Candidate generation is itself cached in the routing cache (disambig_candidates:{search_terms}), so a repeated ambiguous query doesn't pay the LLM cost twice — the expensive part (asking the LLM what the candidates even are) happens once per unique ambiguous term, ever (within the cache's TTL), while the actual disambiguation search-and-score still runs fresh.
A bad LLM response used to get permanently stuck for the rest of the cache's TTL. If the LLM call itself genuinely failed (a timeout, a malformed response), the bare fallback — just the original word, no real disambiguation at all — used to get cached the same way a real success would, meaning every retry of that exact query kept getting the same unhelpful fallback for up to an hour. Fixed now, but with one real nuance: if the LLM genuinely responded with candidates that simply didn't survive the sanity check below (rather than failing to respond at all), that outcome still gets cached, since the same prompt would likely produce the same unusable answer again — only a true call failure skips the cache.
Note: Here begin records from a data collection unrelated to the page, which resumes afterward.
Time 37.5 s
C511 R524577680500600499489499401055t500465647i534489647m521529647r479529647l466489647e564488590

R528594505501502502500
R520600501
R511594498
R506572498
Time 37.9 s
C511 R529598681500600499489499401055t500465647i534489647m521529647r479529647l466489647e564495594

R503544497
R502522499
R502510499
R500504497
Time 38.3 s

The sanity check itself — does a candidate actually contain the original ambiguous word — now requires the word to appear as its own whole word, not just anywhere inside the candidate as a substring. This matters most for single-letter or single-digit ambiguous terms (the word "C" the programming language, say): a bare substring check would have let almost any candidate through, since most English phrases happen to contain the letter "c" somewhere.
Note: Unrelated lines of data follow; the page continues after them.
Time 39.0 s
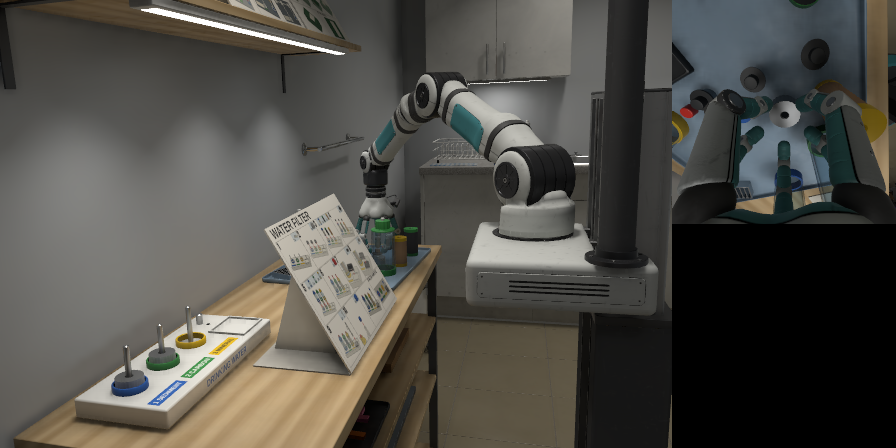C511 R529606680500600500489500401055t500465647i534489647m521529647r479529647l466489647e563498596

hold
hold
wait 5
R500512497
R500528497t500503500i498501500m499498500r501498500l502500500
The tempting, simpler fix for ambiguous-word queries is to just improve the prompt asking the LLM which article it means. That approach has a hard ceiling: the LLM is still guessing blind, no matter how the prompt is worded, because it genuinely cannot see what's actually indexed in your specific Kiwix instance. Generating multiple candidates and testing them for real against the actual index sidesteps the problem entirely rather than trying to prompt-engineer around it — closer to a search-and-verify approach than a single confident guess.
Even with disambiguation working correctly, a single bare word can still land on an imprecise match if the index genuinely contains multiple, comparably-relevant senses of the same word — "galaxy" landing on a Hitchhiker's Guide reference rather than astronomy content is a real example, not a bug in the disambiguation logic itself. This is a search-relevance ceiling, not something multi-candidate generation can fully solve on its own — see Kiwix Scoring for how close scoring can get, and where it still falls short.